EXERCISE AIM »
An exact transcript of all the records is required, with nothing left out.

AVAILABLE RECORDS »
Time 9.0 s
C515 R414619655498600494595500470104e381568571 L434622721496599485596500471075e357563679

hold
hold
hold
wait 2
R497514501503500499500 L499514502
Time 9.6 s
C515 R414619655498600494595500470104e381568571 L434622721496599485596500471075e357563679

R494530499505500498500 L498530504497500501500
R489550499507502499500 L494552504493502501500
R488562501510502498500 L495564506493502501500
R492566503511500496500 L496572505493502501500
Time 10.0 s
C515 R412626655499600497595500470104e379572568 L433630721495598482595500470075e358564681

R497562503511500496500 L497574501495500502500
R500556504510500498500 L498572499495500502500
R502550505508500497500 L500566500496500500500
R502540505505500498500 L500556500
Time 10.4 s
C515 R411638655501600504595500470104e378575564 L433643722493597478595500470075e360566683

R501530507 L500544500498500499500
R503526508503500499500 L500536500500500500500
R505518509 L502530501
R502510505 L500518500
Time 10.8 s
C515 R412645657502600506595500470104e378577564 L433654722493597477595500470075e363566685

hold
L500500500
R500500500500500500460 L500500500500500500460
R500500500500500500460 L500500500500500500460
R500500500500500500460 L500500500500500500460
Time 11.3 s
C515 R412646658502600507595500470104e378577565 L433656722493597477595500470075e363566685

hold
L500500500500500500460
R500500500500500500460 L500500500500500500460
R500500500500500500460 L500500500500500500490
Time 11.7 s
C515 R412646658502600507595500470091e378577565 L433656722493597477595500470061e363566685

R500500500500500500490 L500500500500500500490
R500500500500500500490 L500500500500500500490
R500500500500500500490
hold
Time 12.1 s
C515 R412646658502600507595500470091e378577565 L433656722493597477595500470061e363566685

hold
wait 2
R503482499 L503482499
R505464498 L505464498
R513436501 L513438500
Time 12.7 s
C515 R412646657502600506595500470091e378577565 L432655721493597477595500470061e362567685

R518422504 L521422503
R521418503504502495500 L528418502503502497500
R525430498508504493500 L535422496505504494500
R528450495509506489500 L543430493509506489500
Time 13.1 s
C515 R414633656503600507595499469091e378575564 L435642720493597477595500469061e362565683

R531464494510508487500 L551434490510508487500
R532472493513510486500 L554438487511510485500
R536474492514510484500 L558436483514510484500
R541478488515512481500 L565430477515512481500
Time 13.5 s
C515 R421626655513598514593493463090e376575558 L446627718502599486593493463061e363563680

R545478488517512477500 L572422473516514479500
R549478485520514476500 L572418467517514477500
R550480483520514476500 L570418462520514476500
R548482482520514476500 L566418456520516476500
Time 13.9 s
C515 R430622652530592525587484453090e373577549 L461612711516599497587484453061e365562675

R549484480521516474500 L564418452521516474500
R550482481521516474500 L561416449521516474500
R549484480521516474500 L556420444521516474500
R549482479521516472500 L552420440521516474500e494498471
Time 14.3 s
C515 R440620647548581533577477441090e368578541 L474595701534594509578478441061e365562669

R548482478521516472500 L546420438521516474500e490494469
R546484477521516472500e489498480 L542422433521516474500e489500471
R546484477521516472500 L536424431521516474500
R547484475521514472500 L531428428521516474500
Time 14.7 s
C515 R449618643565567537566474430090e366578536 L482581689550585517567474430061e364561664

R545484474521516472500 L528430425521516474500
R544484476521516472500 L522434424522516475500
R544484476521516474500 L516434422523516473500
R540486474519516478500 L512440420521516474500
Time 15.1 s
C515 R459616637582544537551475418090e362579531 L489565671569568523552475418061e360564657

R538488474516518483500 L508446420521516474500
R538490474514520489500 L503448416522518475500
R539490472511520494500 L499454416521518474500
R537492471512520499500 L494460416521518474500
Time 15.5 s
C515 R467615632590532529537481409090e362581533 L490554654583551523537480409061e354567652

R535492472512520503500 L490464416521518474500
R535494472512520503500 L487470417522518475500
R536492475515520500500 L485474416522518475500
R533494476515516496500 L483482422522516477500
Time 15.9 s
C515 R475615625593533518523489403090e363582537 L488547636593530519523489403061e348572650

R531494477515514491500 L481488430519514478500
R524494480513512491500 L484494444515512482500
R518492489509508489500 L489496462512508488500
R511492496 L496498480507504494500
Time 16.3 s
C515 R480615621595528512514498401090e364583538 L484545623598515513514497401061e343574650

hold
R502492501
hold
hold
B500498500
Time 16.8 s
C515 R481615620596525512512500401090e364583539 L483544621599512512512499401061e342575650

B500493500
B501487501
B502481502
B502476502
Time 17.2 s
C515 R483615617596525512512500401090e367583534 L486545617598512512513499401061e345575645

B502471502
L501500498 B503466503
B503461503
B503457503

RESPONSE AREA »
Time 9.0 s
C515 R414619655498600494595500470104e381568571 L434622721496599485596500471075e357563679

hold
hold
hold
wait 2
R497514501503500499500 L499514502
Time 9.6 s
C515 R414619655498600494595500470104e381568571 L434622721496599485596500471075e357563679

R494530499505500498500 L498530504497500501500
R489550499507502499500 L494552504493502501500
R488562501510502498500 L495564506493502501500
R492566503511500496500 L496572505493502501500
Time 10.0 s
C515 R412626655499600497595500470104e379572568 L433630721495598482595500470075e358564681

R497562503511500496500 L497574501495500502500
R500556504510500498500 L498572499495500502500
R502550505508500497500 L500566500496500500500
R502540505505500498500 L500556500
Time 10.4 s
C515 R411638655501600504595500470104e378575564 L433643722493597478595500470075e360566683

R501530507 L500544500498500499500
R503526508503500499500 L500536500500500500500
R505518509 L502530501
R502510505 L500518500
Time 10.8 s
C515 R412645657502600506595500470104e378577564 L433654722493597477595500470075e363566685

hold
L500500500
R500500500500500500460 L500500500500500500460
R500500500500500500460 L500500500500500500460
R500500500500500500460 L500500500500500500460
Time 11.3 s
C515 R412646658502600507595500470104e378577565 L433656722493597477595500470075e363566685

hold
L500500500500500500460
R500500500500500500460 L500500500500500500460
R500500500500500500460 L500500500500500500490
Time 11.7 s
C515 R412646658502600507595500470091e378577565 L433656722493597477595500470061e363566685

R500500500500500500490 L500500500500500500490
R500500500500500500490 L500500500500500500490
R500500500500500500490
hold
Time 12.1 s
C515 R412646658502600507595500470091e378577565 L433656722493597477595500470061e363566685

hold
wait 2
R503482499 L503482499
R505464498 L505464498
R513436501 L513438500
Time 12.7 s
C515 R412646657502600506595500470091e378577565 L432655721493597477595500470061e362567685

R518422504 L521422503
R521418503504502495500 L528418502503502497500
R525430498508504493500 L535422496505504494500
R528450495509506489500 L543430493509506489500
Time 13.1 s
C515 R414633656503600507595499469091e378575564 L435642720493597477595500469061e362565683

R531464494510508487500 L551434490510508487500
R532472493513510486500 L554438487511510485500
R536474492514510484500 L558436483514510484500
R541478488515512481500 L565430477515512481500
Time 13.5 s
C515 R421626655513598514593493463090e376575558 L446627718502599486593493463061e363563680

R545478488517512477500 L572422473516514479500
R549478485520514476500 L572418467517514477500
R550480483520514476500 L570418462520514476500
R548482482520514476500 L566418456520516476500
Time 13.9 s
C515 R430622652530592525587484453090e373577549 L461612711516599497587484453061e365562675

R549484480521516474500 L564418452521516474500
R550482481521516474500 L561416449521516474500
R549484480521516474500 L556420444521516474500
R549482479521516472500 L552420440521516474500e494498471
Time 14.3 s
C515 R440620647548581533577477441090e368578541 L474595701534594509578478441061e365562669

R548482478521516472500 L546420438521516474500e490494469
R546484477521516472500e489498480 L542422433521516474500e489500471
R546484477521516472500 L536424431521516474500
R547484475521514472500 L531428428521516474500
Time 14.7 s
C515 R449618643565567537566474430090e366578536 L482581689550585517567474430061e364561664

R545484474521516472500 L528430425521516474500
R544484476521516472500 L522434424522516475500
R544484476521516474500 L516434422523516473500
R540486474519516478500 L512440420521516474500
Time 15.1 s
C515 R459616637582544537551475418090e362579531 L489565671569568523552475418061e360564657

R538488474516518483500 L508446420521516474500
R538490474514520489500 L503448416522518475500
R539490472511520494500 L499454416521518474500
R537492471512520499500 L494460416521518474500
Time 15.5 s
C515 R467615632590532529537481409090e362581533 L490554654583551523537480409061e354567652

R535492472512520503500 L490464416521518474500
R535494472512520503500 L487470417522518475500
R536492475515520500500 L485474416522518475500
R533494476515516496500 L483482422522516477500
Time 15.9 s
C515 R475615625593533518523489403090e363582537 L488547636593530519523489403061e348572650

R531494477515514491500 L481488430519514478500
R524494480513512491500 L484494444515512482500
R518492489509508489500 L489496462512508488500
R511492496 L496498480507504494500
Time 16.3 s
C515 R480615621595528512514498401090e364583538 L484545623598515513514497401061e343574650

hold
R502492501
hold
hold
B500498500
Time 16.8 s
C515 R481615620596525512512500401090e364583539 L483544621599512512512499401061e342575650

B500493500
B501487501
B502481502
B502476502
Time 17.2 s
C515 R483615617596525512512500401090e367583534 L486545617598512512513499401061e345575645

B502471502
L501500498 B503466503
B503461503
B503457503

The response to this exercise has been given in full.